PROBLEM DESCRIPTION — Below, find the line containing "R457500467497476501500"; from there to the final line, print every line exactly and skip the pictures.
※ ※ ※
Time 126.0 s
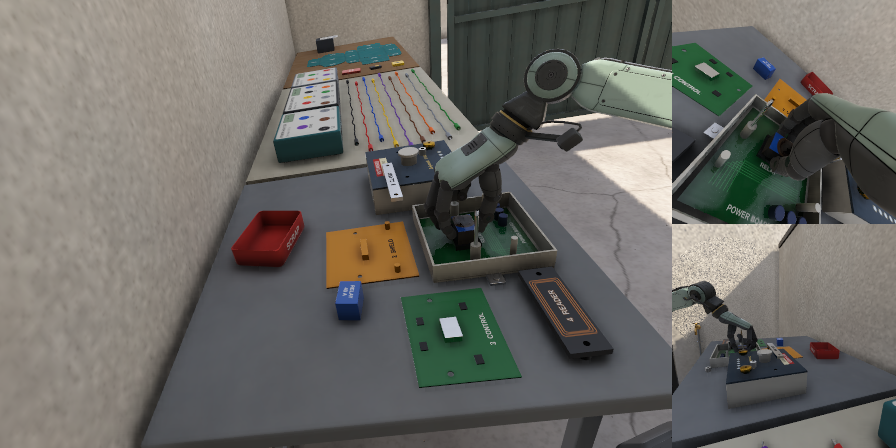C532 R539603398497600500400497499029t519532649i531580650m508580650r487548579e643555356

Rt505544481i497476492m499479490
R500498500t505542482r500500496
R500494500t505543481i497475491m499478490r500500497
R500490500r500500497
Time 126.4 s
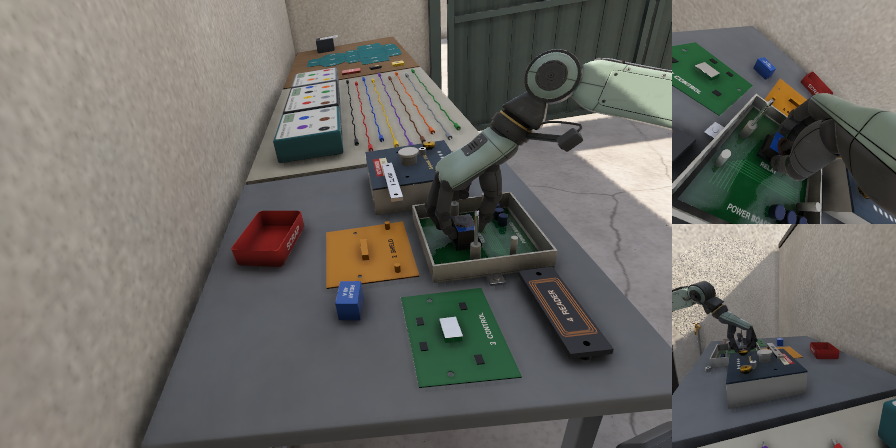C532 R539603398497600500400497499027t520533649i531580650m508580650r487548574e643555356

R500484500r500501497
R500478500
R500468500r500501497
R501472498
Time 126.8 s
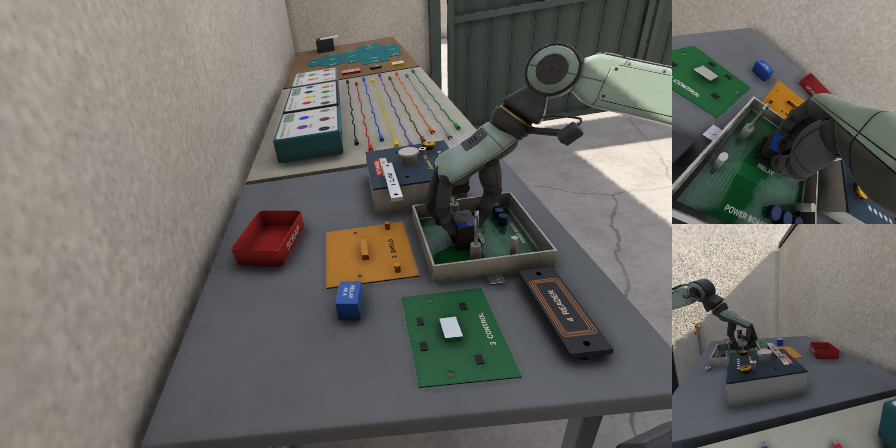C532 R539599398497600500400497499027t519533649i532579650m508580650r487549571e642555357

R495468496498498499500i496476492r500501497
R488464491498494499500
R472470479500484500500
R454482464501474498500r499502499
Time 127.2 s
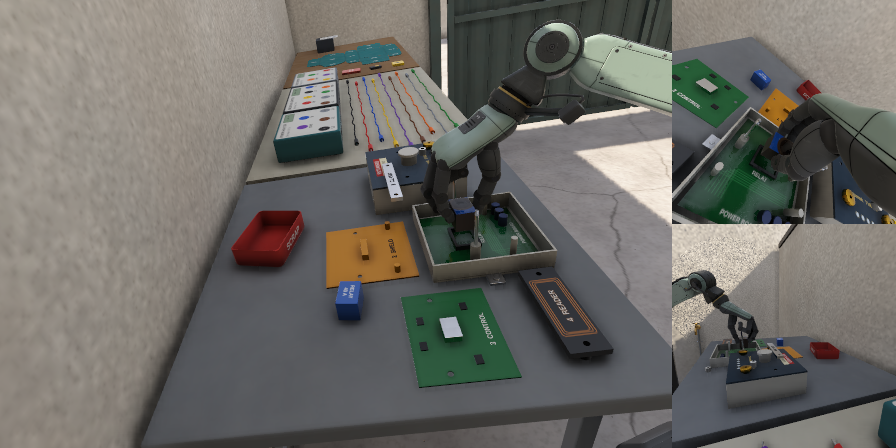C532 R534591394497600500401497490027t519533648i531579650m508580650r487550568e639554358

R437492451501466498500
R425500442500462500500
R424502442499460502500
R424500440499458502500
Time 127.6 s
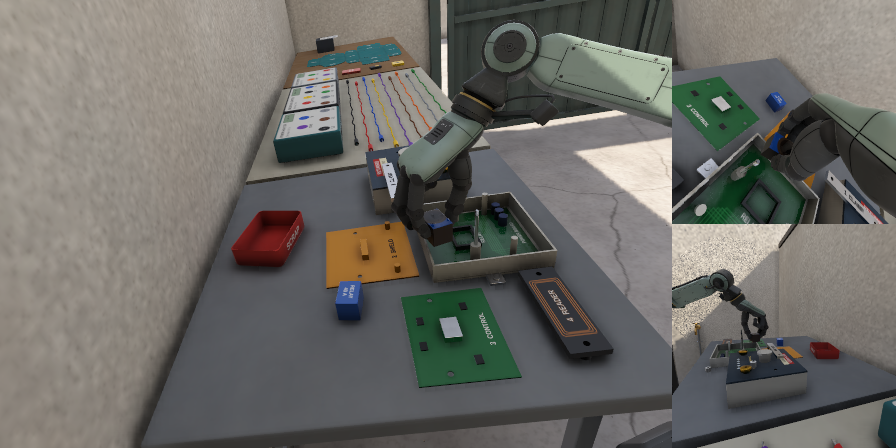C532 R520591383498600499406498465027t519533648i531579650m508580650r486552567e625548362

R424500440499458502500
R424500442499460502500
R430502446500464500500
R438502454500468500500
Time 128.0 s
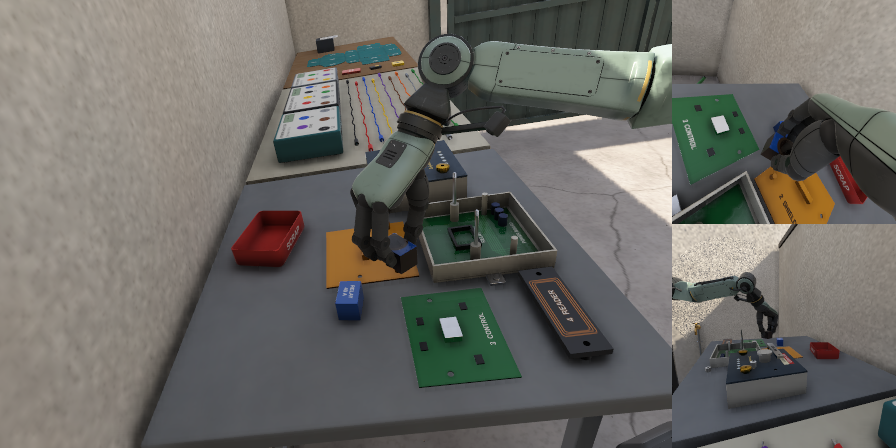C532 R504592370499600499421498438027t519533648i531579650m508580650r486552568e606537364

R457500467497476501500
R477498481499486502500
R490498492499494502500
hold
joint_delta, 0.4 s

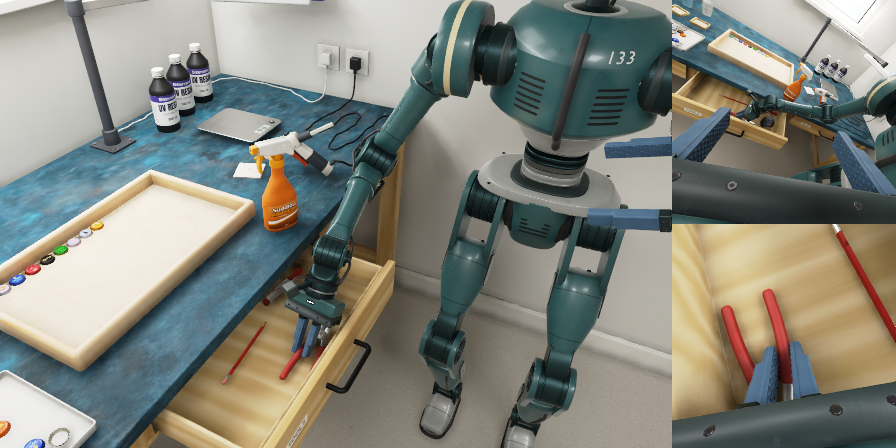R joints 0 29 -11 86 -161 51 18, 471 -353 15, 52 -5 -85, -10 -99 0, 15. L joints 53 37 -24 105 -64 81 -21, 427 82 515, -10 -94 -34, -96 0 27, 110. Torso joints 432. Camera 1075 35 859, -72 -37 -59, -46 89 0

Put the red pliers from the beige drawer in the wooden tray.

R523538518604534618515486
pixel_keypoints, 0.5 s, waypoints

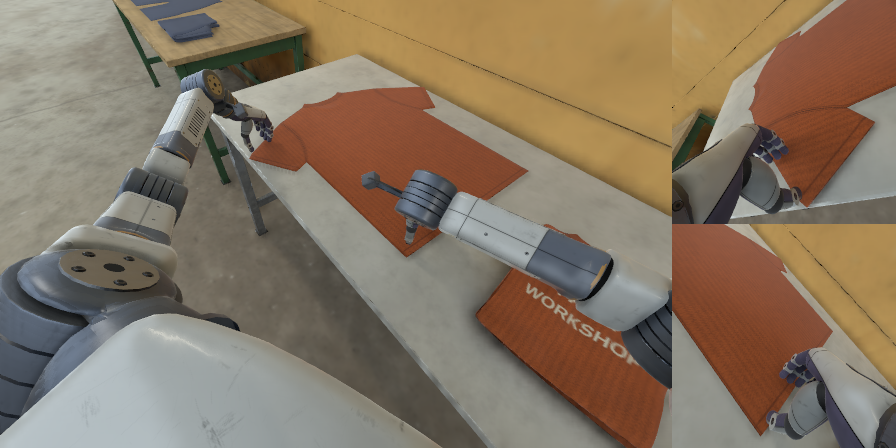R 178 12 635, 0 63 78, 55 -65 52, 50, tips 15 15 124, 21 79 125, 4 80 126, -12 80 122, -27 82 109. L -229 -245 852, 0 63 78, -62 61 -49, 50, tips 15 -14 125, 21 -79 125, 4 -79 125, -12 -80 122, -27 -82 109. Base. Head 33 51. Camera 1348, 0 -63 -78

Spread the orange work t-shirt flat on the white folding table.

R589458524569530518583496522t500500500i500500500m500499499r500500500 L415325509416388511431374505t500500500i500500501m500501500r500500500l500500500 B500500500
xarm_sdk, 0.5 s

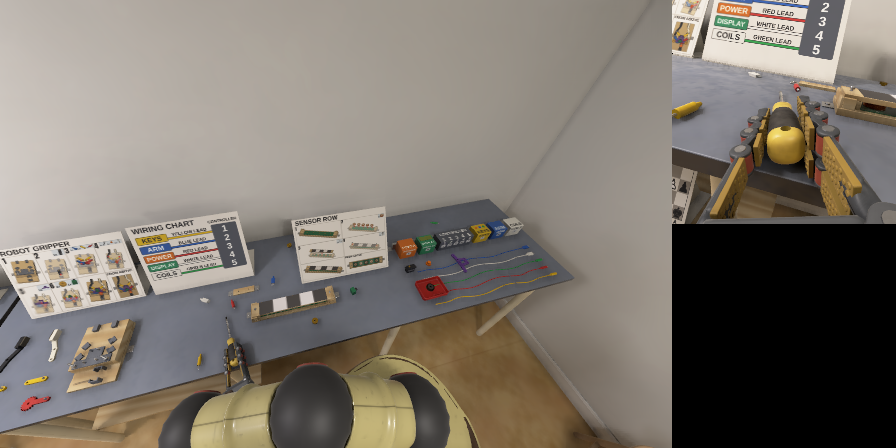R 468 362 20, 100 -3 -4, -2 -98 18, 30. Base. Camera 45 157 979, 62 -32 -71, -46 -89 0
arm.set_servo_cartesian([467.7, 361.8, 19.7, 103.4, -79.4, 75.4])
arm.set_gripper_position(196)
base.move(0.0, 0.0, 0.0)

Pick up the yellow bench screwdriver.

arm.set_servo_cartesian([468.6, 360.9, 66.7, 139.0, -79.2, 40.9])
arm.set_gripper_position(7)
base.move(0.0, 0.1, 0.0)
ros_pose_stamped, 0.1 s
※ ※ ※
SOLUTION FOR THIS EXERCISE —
R457500467497476501500
R477498481499486502500
R490498492499494502500
hold
joint_delta, 0.4 s

R joints 0 29 -11 86 -161 51 18, 471 -353 15, 52 -5 -85, -10 -99 0, 15. L joints 53 37 -24 105 -64 81 -21, 427 82 515, -10 -94 -34, -96 0 27, 110. Torso joints 432. Camera 1075 35 859, -72 -37 -59, -46 89 0

Put the red pliers from the beige drawer in the wooden tray.

R523538518604534618515486
pixel_keypoints, 0.5 s, waypoints

R 178 12 635, 0 63 78, 55 -65 52, 50, tips 15 15 124, 21 79 125, 4 80 126, -12 80 122, -27 82 109. L -229 -245 852, 0 63 78, -62 61 -49, 50, tips 15 -14 125, 21 -79 125, 4 -79 125, -12 -80 122, -27 -82 109. Base. Head 33 51. Camera 1348, 0 -63 -78

Spread the orange work t-shirt flat on the white folding table.

R589458524569530518583496522t500500500i500500500m500499499r500500500 L415325509416388511431374505t500500500i500500501m500501500r500500500l500500500 B500500500
xarm_sdk, 0.5 s

R 468 362 20, 100 -3 -4, -2 -98 18, 30. Base. Camera 45 157 979, 62 -32 -71, -46 -89 0
arm.set_servo_cartesian([467.7, 361.8, 19.7, 103.4, -79.4, 75.4])
arm.set_gripper_position(196)
base.move(0.0, 0.0, 0.0)

Pick up the yellow bench screwdriver.

arm.set_servo_cartesian([468.6, 360.9, 66.7, 139.0, -79.2, 40.9])
arm.set_gripper_position(7)
base.move(0.0, 0.1, 0.0)
ros_pose_stamped, 0.1 s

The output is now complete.